We will now follow a simple strategy: Build a hash table of the elements of `A` according to `h`. Since equal elements will be hashed into the same bucket, it is then sufficient to check for duplicate elements within each bucket by sorting and a linear scan, or by an even simpler quadratic check.

What is the running time of this approach?
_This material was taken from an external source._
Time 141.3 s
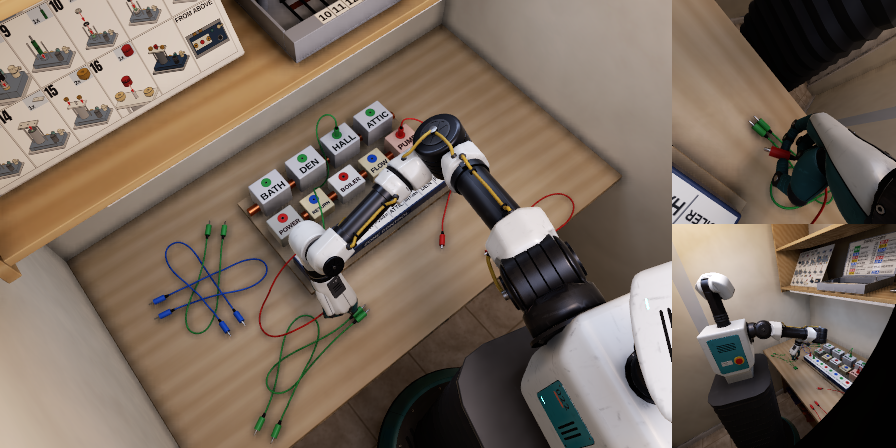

If `b(i)` is the number of array elements mapped into the `i`-th bucket, then even the running time of the simple quadratic check can be bounded by
```sum(b(i)2, i=1..m),
```
which is exactly the number of hash collision pairs:
```sum(b(i)2, i=1..m) = #{ (i,j) : h(A[i]) = h(A[j]) } = N + #{ (i,j) : i != j, h(A[i]) = h(A[j]) }
```
The expected cardinality of the last part is bounded by the number of pairs `(i,j)` with `i != j` times our bound on the probability that a pair results in a hash collision. This product is `N-1`. That is, the expected running time of the algorithm we have outlined is linear.

Observe that we must choose the hash function randomly for this approach to work. If we were to use a fixed, deterministic hash function, then an adversary could construct an array in which all elements hash to the same bucket (using the pigeonhole principle and assuming that the universe `U` of possible array elements is large enough). We would be back in the case where only comparisons are allowed, and hence a linear running time is impossible.

So we see that the combination of hashing and randomness, in the form of universal hashing, allows us to solve the original problem in a running time that is asymptotically better than what is achievable using deterministic algorithms.